# Challenging equation word problems Please help with these four problems (1 Viewer)

#### kpad5991

##### Member
a) In triangle PQR, the length of each side is a whole number of centimetres. Also, PQ is 14 cm longer than PR, and QR is 30 cm longer than PR. Find the minimum possible perimeter of triangle PQR in centimetres.

b) A rectangular garden pond has a length 60 cm more than its width. The pond has a 50 cm wide path around its perimeter. If the area of the path is 5.6 m2 , find the width of the pond.

c) A father is concerned about his son’s progress in Mathematics. In order to encourage him, he agrees to give him 10 cents for every problem he solves correctly and to prenalise him 15 cents for every problem he gets wrong. The boy completed 22 problems for homework. How many problems did the girl get correct?

d) When a mathematics teacher was asked her age she replied, “One-fifth of my age three years ago when added to half my age last year gives my age eleven years ago.” How old is she?

#### Eagle Mum

##### Active Member
Three of these questions (b,c,d) have recently been posed in another thread on this forum and answered, although c) lacks sufficient information to reach a unique solution (https://boredofstudies.org/threads/...-need-working-out-please.394774/#post-7371932).

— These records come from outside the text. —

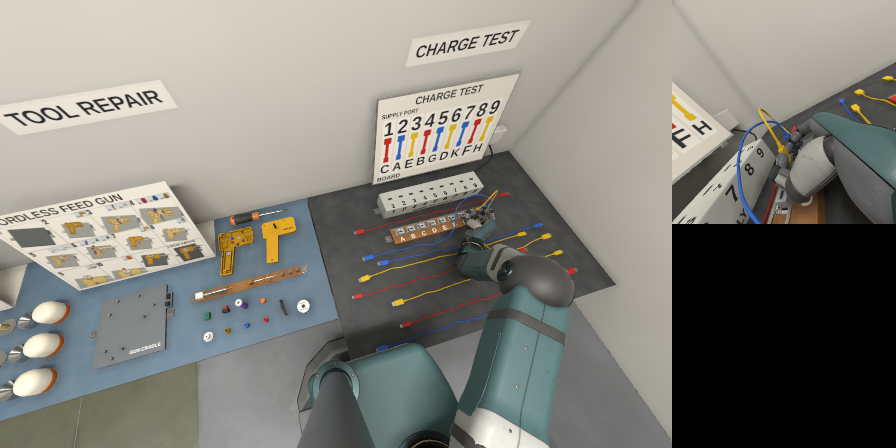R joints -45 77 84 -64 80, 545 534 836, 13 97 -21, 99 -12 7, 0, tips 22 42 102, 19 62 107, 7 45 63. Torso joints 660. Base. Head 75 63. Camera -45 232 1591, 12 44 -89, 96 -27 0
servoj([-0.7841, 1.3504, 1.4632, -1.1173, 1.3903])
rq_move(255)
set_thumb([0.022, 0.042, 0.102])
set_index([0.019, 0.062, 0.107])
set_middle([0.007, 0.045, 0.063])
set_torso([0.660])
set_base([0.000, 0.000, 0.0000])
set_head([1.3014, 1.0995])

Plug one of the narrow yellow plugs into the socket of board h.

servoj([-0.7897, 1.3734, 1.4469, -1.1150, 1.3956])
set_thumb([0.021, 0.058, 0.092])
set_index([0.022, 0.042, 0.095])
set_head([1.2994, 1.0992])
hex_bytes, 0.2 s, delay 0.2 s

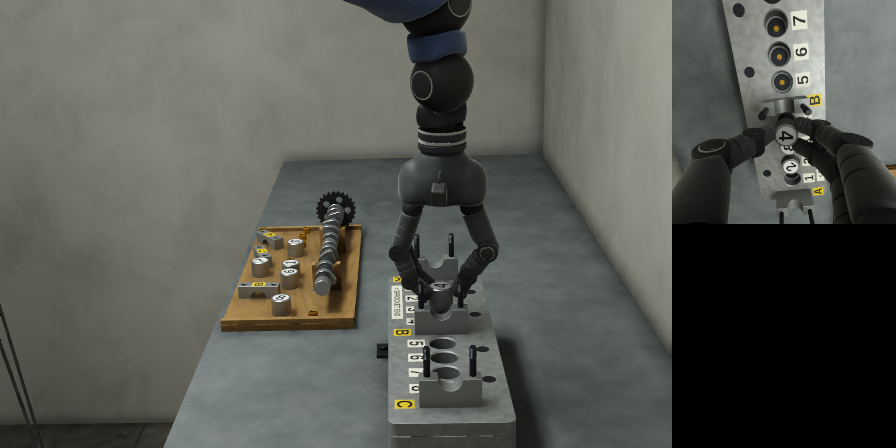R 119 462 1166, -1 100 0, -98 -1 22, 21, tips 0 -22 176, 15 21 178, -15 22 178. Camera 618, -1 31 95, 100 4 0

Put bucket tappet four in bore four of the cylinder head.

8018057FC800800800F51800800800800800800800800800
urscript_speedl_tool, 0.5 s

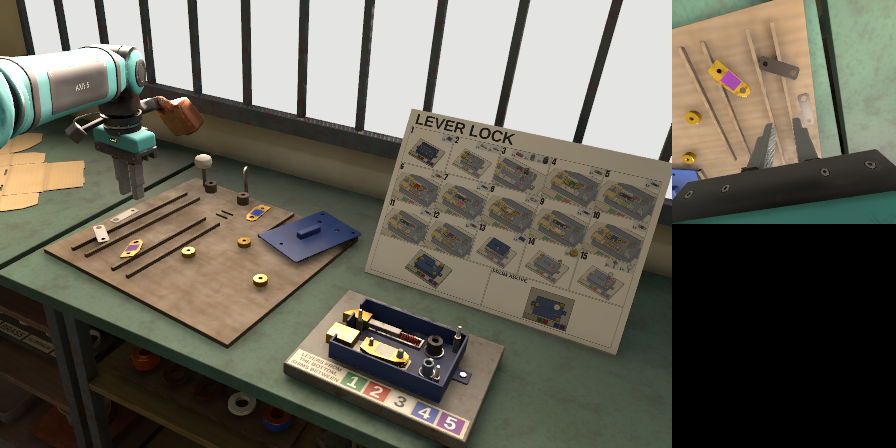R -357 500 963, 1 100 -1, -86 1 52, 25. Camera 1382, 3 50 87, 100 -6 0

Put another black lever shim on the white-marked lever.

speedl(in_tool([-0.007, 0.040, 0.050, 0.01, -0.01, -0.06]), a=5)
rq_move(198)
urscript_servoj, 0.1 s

For a), let ‘L’ be the length PR. Since no side of a triangle can exceed the sum of the lengths of the two other sides:
L + 30 < L + L + 14
L + 30 < 2L + 14
16 < L
Since each side is a whole number of centimetres and the question asks for minimum value(s), L = 17
PR = 17, PQ = 31 and QR = 47
Therefore the minimum perimeter is 95 cm.

ETA: Are these questions really preliminary HSC level? Have they been posted in the correct section?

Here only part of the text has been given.